The collaboration highlights something researchers across many disciplines have increasingly come to recognize: Indigenous ecological knowledge can be a powerful complement to formal scientific methods.

A Story Built From Unlikely Clues

The confirmation of these two species came not from a single breakthrough but from an accumulation of evidence spanning decades and continents.

Ancient teeth from an archaeological dig. A photograph recognized by the right scientist at the right moment. Preserved specimens found in a jar at a university. Pictures posted online by a curious observer. And the quiet, enduring knowledge of the people who share the forest with these animals.

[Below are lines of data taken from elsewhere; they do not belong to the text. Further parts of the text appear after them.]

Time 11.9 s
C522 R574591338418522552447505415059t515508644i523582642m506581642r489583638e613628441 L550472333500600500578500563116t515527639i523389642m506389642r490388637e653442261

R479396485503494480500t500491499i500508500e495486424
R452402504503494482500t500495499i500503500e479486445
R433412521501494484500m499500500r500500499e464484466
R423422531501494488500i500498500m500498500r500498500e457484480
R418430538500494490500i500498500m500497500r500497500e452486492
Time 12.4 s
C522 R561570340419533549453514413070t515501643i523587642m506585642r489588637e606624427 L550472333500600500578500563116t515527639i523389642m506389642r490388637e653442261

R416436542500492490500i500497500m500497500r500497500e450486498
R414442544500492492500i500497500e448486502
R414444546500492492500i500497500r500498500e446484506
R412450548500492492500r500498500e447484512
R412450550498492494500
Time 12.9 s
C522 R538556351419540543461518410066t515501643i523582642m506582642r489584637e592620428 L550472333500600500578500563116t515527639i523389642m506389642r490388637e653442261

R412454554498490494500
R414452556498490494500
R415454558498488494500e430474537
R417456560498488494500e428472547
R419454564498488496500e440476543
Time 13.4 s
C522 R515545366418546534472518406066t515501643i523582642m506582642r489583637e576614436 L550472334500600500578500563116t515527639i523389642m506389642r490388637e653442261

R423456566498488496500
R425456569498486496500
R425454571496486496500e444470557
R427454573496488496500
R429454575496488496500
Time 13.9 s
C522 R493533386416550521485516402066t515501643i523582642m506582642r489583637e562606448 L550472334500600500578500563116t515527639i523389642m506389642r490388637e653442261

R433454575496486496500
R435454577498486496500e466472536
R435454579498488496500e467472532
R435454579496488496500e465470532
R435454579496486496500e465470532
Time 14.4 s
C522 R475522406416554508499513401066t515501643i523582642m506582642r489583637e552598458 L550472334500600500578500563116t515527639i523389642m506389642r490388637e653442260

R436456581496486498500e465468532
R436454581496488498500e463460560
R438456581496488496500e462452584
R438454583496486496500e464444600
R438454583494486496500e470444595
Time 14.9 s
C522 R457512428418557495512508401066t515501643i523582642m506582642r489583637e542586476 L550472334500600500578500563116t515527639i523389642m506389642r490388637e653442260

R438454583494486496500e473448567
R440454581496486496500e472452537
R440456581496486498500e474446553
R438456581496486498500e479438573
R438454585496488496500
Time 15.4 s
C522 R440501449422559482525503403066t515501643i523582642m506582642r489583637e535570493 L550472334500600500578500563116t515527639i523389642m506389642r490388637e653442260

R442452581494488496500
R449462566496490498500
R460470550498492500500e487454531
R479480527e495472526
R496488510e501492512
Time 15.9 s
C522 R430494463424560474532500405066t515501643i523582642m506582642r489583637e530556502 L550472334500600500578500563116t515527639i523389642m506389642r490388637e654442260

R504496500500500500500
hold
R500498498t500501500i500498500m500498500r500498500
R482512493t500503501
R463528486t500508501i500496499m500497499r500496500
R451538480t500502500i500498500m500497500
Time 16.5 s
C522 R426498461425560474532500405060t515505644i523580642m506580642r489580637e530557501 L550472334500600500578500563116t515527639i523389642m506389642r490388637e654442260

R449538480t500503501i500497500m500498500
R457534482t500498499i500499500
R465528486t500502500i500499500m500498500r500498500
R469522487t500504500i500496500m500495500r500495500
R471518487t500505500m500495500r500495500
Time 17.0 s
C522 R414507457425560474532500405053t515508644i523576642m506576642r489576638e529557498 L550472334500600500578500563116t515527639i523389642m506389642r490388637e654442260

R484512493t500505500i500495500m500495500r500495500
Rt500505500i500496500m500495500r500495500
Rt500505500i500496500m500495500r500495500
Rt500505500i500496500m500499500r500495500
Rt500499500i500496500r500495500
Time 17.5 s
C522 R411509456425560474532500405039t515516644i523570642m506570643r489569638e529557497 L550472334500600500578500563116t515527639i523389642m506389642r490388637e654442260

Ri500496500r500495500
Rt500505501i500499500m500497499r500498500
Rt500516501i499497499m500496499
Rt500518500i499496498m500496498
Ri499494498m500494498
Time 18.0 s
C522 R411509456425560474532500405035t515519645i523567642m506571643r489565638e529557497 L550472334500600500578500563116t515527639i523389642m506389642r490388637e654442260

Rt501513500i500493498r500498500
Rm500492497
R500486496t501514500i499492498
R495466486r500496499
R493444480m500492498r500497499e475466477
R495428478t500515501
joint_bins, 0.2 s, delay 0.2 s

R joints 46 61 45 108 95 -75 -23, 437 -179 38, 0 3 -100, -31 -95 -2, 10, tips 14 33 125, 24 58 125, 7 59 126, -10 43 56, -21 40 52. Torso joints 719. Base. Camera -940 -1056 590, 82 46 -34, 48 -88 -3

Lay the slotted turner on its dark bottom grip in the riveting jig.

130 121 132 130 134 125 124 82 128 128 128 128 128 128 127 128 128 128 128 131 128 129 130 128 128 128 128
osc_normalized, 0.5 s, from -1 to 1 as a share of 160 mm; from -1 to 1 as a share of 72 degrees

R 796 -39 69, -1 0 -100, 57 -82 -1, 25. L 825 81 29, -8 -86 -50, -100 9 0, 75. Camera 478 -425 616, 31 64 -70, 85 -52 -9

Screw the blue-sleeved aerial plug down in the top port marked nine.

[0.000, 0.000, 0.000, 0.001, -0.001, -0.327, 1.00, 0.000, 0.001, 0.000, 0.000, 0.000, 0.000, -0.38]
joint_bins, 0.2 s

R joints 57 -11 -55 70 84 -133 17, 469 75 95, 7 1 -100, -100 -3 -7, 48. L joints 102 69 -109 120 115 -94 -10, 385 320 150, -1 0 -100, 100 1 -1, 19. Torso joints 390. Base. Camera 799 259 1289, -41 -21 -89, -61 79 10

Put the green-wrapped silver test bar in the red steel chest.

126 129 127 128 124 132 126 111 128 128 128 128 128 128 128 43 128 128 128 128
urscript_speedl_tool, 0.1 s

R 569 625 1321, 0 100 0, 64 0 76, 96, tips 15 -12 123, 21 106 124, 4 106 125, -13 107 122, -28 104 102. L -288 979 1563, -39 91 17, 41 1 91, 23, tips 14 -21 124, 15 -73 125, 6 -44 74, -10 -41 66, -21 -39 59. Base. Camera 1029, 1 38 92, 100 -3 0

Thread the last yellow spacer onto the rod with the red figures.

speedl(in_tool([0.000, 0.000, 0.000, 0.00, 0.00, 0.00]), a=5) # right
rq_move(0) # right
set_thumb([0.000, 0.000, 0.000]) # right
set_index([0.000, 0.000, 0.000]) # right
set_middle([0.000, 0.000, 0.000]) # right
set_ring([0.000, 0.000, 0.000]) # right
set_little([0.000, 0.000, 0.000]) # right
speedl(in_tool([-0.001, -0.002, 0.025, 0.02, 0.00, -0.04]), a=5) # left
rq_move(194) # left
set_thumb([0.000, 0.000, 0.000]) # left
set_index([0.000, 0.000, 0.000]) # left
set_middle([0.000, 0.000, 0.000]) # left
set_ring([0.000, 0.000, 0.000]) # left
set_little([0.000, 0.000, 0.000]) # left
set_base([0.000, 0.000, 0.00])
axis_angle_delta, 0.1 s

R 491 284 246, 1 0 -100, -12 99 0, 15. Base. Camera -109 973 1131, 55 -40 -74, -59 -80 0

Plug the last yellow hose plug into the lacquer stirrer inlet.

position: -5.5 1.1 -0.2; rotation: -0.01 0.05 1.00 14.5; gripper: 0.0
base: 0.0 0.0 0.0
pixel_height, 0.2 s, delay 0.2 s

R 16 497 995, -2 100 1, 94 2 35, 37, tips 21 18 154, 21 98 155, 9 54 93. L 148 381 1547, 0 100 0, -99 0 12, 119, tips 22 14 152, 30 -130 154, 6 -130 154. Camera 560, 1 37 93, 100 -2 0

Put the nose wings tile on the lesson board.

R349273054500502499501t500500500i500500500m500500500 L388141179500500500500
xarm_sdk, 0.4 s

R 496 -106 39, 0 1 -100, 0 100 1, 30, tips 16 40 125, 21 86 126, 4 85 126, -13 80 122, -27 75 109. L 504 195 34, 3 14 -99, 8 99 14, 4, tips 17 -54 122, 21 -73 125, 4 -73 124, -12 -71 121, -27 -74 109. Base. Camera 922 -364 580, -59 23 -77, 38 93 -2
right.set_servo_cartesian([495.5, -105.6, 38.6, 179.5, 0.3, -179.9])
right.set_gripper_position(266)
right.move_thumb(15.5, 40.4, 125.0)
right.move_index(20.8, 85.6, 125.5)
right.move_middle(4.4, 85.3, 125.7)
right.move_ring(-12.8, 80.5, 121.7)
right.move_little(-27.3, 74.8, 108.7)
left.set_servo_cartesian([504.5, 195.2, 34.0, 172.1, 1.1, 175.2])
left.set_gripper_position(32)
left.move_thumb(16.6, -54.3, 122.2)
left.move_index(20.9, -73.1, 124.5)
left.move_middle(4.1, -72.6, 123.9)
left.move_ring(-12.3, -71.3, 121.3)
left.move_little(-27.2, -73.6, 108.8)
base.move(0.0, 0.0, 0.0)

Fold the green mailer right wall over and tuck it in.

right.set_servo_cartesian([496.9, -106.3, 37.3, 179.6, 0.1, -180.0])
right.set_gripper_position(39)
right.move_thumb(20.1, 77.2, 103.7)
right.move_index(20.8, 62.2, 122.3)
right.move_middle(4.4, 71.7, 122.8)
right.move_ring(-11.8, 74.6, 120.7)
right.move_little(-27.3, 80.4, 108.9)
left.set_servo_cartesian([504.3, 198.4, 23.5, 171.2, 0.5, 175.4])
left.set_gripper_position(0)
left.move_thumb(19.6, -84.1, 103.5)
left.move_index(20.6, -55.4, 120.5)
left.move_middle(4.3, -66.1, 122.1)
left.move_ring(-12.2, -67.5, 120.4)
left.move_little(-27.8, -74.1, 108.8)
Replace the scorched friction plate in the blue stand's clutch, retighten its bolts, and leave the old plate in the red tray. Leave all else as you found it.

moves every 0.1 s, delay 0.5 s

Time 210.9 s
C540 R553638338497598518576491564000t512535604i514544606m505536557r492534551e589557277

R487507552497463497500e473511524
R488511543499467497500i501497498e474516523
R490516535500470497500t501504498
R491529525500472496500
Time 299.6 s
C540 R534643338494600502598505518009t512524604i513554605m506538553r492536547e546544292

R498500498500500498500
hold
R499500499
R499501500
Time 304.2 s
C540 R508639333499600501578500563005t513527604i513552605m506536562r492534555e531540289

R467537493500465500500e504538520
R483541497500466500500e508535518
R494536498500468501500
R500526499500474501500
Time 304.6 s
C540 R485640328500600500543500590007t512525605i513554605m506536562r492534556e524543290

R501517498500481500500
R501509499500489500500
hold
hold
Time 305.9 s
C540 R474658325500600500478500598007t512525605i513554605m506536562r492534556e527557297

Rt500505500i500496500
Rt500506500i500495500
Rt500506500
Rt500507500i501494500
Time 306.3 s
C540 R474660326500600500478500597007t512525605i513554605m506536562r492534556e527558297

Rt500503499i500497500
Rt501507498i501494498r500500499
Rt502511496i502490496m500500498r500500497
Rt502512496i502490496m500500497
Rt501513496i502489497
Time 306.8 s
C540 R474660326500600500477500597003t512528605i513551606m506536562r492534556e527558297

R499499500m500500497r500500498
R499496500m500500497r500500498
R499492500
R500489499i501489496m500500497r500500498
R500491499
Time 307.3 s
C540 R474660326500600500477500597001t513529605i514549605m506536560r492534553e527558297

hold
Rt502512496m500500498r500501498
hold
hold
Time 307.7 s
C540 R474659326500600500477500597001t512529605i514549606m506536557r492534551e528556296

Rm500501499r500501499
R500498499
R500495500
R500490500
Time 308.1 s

Each piece of evidence, on its own, told only part of the story. Together, they confirmed that two species thought to have vanished 7,000 years ago are still out there.

In a time when headlines about the natural world often carry a heavy sense of loss — vanishing species, shrinking habitats — this discovery offers something different.

Helgen said the rediscovery demonstrates that “extinction can be averted,” adding, “It’s a message of hope, one of second chances.”

Production of this article included the use of AI. It was reviewed and edited by a team of content specialists.